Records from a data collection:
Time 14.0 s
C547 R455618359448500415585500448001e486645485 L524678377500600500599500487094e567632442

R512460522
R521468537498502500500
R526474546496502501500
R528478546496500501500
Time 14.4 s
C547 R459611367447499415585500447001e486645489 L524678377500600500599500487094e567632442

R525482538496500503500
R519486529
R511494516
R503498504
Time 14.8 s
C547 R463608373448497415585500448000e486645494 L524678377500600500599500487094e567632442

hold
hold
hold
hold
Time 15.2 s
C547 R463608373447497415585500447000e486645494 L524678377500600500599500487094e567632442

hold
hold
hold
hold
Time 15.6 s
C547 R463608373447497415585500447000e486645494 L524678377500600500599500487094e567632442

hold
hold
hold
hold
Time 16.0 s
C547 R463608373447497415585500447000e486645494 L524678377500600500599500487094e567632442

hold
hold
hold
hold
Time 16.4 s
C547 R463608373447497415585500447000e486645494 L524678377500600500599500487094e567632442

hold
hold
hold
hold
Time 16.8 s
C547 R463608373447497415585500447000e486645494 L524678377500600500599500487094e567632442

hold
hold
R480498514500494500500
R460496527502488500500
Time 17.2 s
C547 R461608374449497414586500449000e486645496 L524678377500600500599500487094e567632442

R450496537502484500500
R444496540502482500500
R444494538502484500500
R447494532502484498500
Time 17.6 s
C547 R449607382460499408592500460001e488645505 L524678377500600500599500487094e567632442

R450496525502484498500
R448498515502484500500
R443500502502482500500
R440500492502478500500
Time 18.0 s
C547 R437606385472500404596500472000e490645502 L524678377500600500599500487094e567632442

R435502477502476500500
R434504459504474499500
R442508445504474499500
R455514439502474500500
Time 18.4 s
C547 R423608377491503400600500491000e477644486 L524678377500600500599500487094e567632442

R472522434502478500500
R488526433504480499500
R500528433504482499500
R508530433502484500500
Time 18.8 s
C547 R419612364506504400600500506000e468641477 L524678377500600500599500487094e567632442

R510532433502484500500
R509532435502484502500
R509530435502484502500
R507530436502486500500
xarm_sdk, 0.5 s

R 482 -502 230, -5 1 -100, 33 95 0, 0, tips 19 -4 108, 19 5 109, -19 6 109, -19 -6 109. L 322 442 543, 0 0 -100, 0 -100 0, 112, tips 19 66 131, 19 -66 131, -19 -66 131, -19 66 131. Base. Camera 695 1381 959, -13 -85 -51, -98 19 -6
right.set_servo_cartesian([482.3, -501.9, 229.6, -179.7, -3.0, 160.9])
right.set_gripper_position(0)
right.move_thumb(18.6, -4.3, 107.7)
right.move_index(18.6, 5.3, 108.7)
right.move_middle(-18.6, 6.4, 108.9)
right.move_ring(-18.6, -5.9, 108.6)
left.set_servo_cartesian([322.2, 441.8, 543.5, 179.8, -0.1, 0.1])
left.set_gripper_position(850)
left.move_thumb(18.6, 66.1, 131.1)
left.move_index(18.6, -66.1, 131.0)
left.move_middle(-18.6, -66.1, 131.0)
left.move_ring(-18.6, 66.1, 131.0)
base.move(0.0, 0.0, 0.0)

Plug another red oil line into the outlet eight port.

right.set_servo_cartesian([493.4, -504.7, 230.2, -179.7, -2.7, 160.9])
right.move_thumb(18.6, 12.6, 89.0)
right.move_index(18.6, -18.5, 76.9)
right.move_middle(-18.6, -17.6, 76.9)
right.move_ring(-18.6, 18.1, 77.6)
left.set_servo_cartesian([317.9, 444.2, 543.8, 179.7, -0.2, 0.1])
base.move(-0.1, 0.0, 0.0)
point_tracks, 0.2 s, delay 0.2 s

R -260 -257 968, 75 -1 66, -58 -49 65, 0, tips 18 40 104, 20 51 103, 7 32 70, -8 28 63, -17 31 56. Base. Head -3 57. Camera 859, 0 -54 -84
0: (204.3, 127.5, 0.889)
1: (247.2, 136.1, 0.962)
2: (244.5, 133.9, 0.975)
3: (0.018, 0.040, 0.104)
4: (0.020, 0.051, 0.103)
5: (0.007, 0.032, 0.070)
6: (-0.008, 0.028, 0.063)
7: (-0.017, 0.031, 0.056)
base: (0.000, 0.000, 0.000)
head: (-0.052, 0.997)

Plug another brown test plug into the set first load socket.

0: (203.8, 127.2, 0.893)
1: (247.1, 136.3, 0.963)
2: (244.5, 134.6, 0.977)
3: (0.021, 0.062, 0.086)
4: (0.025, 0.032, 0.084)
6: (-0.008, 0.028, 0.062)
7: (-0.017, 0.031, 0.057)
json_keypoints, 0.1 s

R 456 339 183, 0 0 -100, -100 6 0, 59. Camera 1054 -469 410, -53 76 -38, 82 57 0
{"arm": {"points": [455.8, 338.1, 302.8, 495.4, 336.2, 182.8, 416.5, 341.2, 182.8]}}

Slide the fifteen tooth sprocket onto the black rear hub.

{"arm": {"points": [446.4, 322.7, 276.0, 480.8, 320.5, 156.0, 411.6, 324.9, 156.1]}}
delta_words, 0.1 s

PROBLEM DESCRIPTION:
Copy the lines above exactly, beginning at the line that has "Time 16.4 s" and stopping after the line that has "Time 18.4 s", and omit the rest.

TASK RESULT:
Time 16.4 s
C547 R463608373447497415585500447000e486645494 L524678377500600500599500487094e567632442

hold
hold
hold
hold
Time 16.8 s
C547 R463608373447497415585500447000e486645494 L524678377500600500599500487094e567632442

hold
hold
R480498514500494500500
R460496527502488500500
Time 17.2 s
C547 R461608374449497414586500449000e486645496 L524678377500600500599500487094e567632442

R450496537502484500500
R444496540502482500500
R444494538502484500500
R447494532502484498500
Time 17.6 s
C547 R449607382460499408592500460001e488645505 L524678377500600500599500487094e567632442

R450496525502484498500
R448498515502484500500
R443500502502482500500
R440500492502478500500
Time 18.0 s
C547 R437606385472500404596500472000e490645502 L524678377500600500599500487094e567632442

R435502477502476500500
R434504459504474499500
R442508445504474499500
R455514439502474500500
Time 18.4 s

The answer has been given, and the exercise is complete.